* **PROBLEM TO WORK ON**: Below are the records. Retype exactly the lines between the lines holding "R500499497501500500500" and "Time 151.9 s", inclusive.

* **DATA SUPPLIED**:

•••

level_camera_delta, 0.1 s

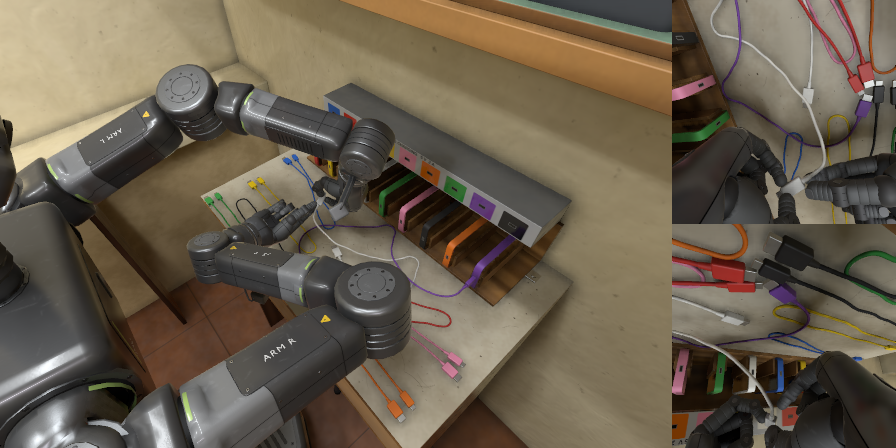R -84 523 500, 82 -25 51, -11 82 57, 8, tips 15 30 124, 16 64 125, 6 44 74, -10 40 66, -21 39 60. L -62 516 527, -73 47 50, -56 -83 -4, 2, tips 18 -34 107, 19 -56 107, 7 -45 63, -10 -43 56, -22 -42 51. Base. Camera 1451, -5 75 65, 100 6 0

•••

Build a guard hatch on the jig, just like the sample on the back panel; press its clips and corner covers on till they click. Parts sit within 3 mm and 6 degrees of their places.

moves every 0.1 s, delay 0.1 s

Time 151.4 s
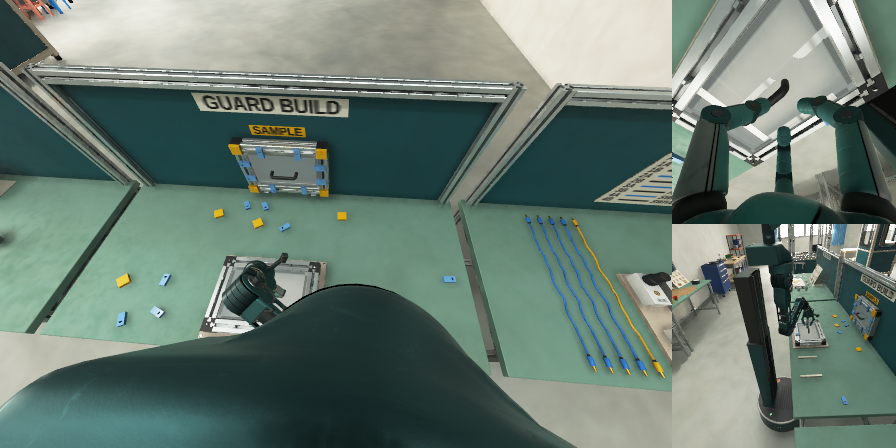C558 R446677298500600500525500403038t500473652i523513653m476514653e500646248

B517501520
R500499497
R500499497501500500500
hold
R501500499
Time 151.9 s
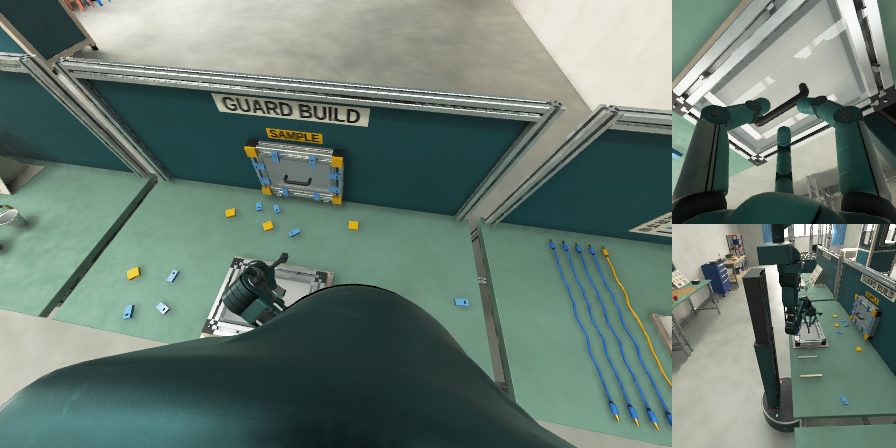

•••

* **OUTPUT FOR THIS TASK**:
R500499497501500500500
hold
R501500499
Time 151.9 s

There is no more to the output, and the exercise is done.